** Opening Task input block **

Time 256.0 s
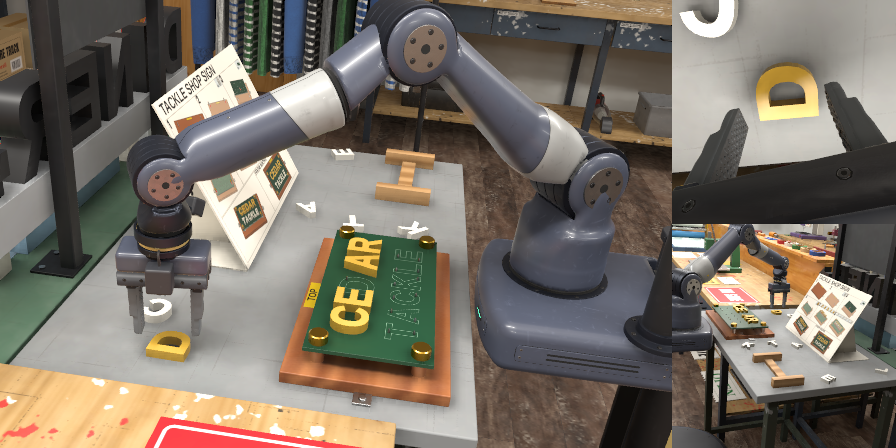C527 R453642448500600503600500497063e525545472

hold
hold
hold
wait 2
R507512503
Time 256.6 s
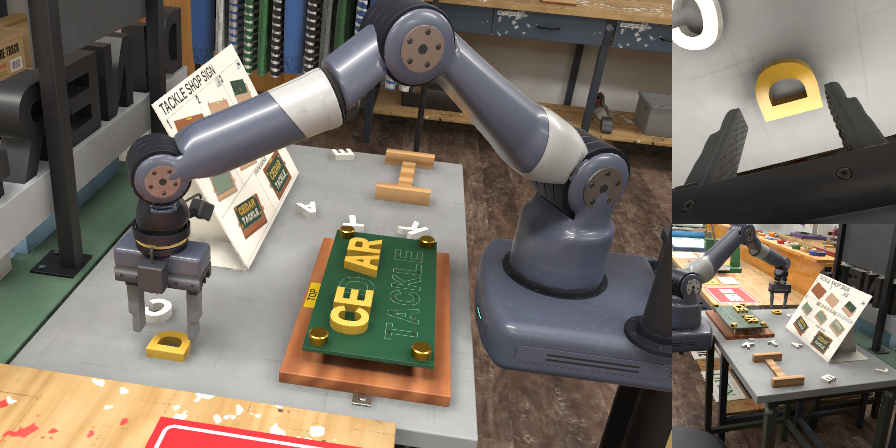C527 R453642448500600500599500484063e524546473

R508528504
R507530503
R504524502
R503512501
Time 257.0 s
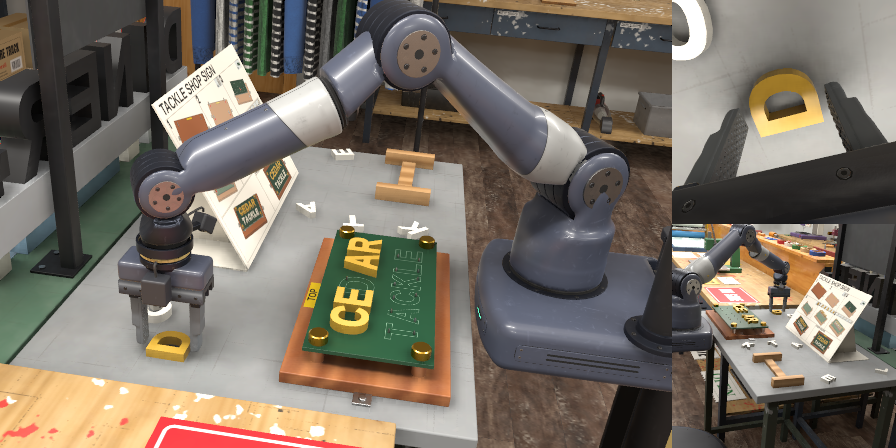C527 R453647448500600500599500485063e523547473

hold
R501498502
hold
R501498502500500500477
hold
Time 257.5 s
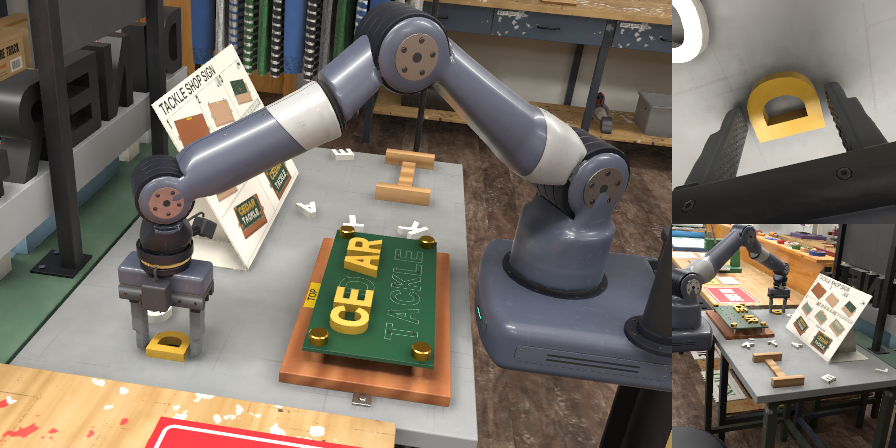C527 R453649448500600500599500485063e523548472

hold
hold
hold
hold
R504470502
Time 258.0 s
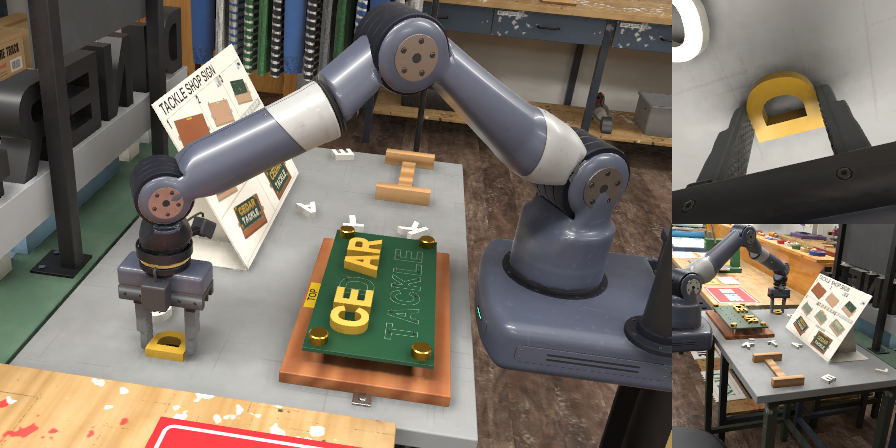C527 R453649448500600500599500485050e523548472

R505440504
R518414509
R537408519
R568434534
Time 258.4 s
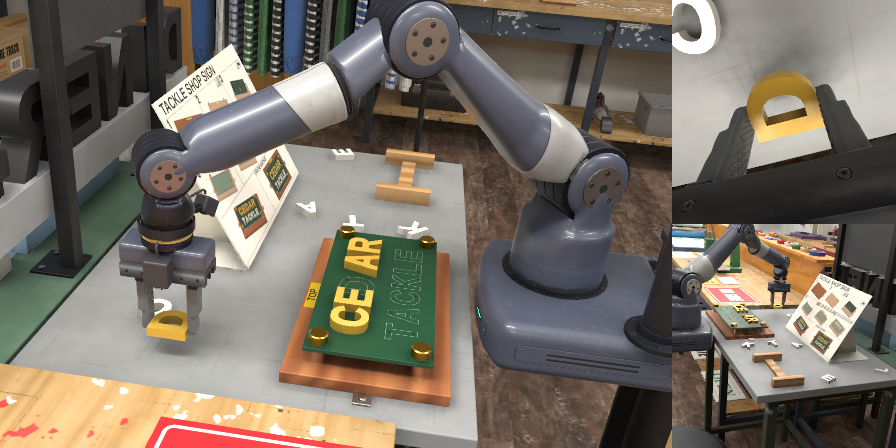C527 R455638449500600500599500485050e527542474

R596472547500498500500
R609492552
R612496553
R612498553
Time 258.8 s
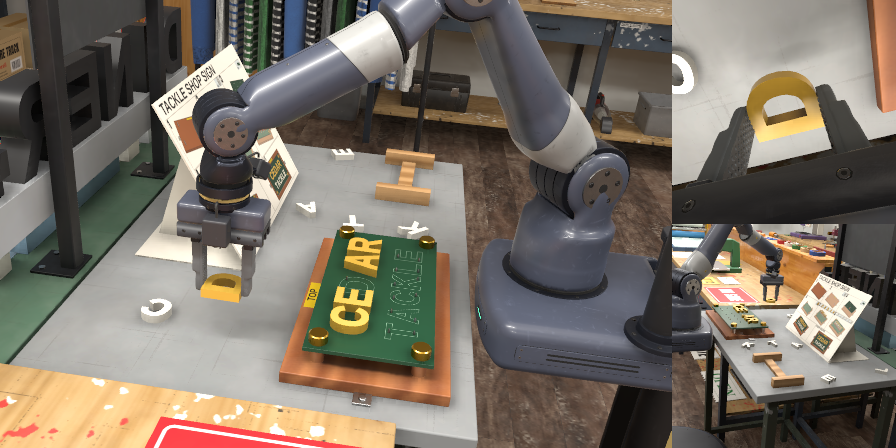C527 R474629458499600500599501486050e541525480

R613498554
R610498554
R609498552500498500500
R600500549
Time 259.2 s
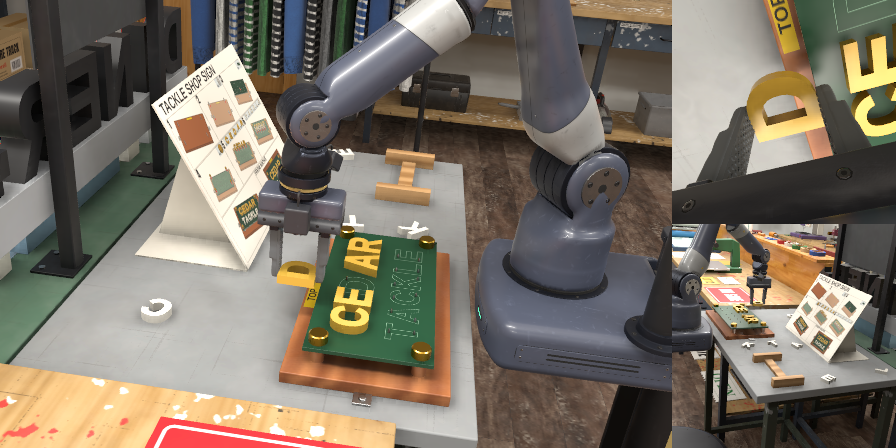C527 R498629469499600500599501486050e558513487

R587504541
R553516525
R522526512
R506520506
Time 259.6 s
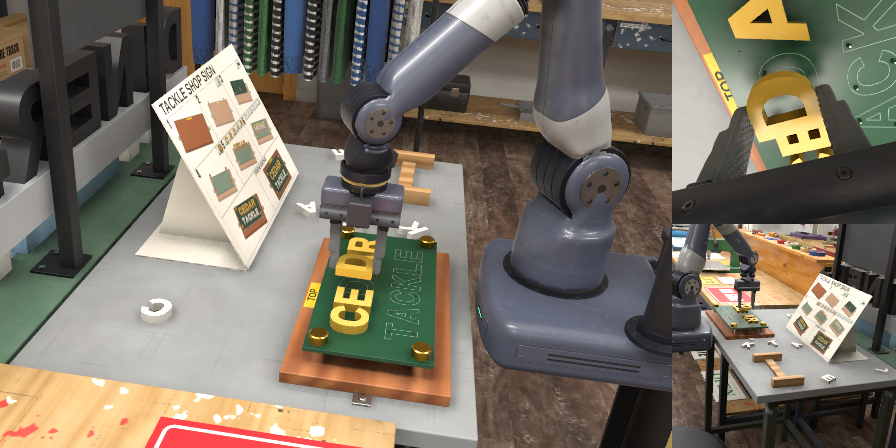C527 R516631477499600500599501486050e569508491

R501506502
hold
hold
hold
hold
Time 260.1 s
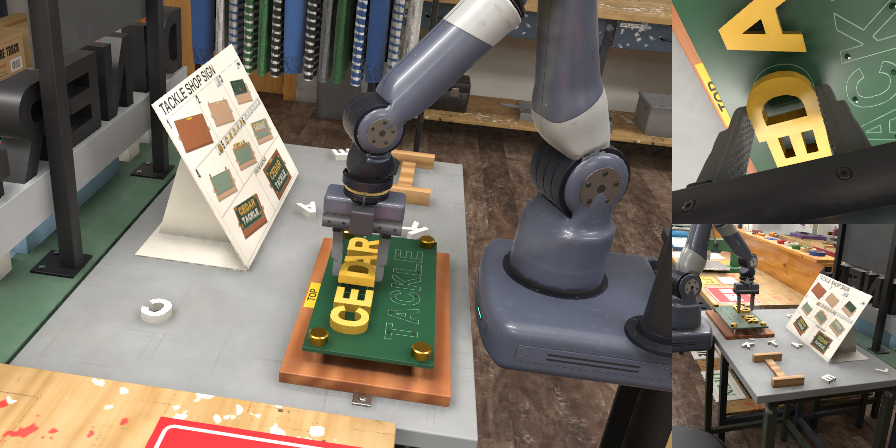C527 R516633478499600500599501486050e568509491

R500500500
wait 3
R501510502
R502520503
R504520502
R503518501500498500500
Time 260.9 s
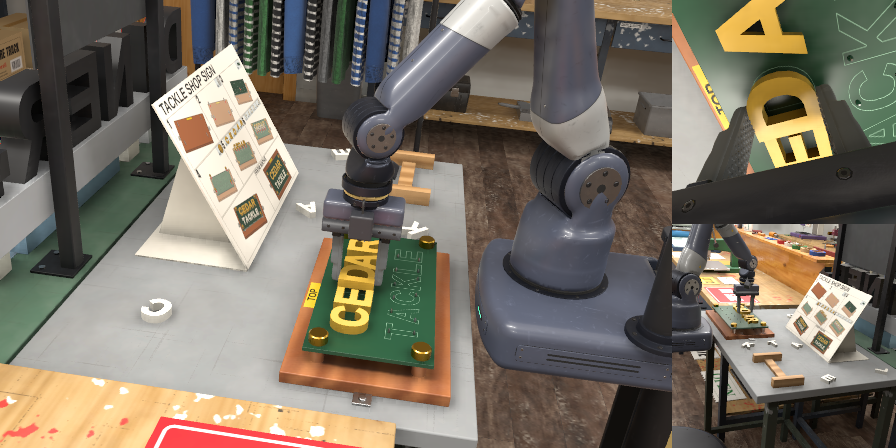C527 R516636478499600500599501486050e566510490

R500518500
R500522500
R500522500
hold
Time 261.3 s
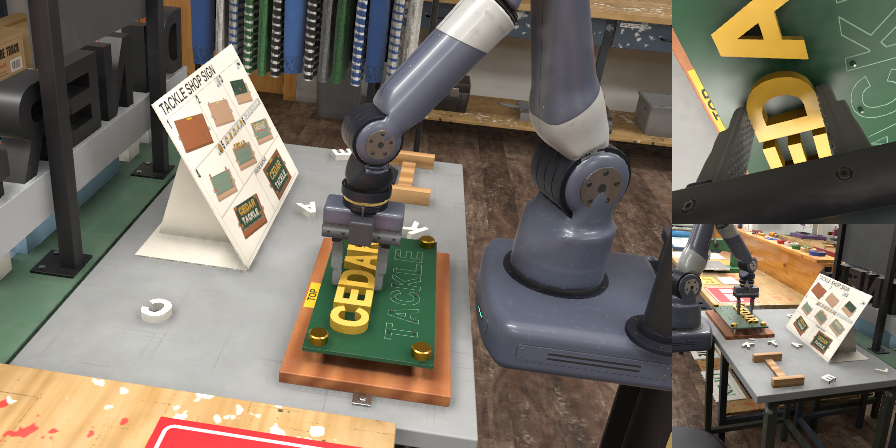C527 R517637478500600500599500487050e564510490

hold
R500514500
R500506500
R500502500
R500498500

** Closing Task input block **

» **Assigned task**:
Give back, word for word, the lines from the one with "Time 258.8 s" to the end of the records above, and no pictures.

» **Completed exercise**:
Time 258.8 s
C527 R474629458499600500599501486050e541525480

R613498554
R610498554
R609498552500498500500
R600500549
Time 259.2 s
C527 R498629469499600500599501486050e558513487

R587504541
R553516525
R522526512
R506520506
Time 259.6 s
C527 R516631477499600500599501486050e569508491

R501506502
hold
hold
hold
hold
Time 260.1 s
C527 R516633478499600500599501486050e568509491

R500500500
wait 3
R501510502
R502520503
R504520502
R503518501500498500500
Time 260.9 s
C527 R516636478499600500599501486050e566510490

R500518500
R500522500
R500522500
hold
Time 261.3 s
C527 R517637478500600500599500487050e564510490

hold
R500514500
R500506500
R500502500
R500498500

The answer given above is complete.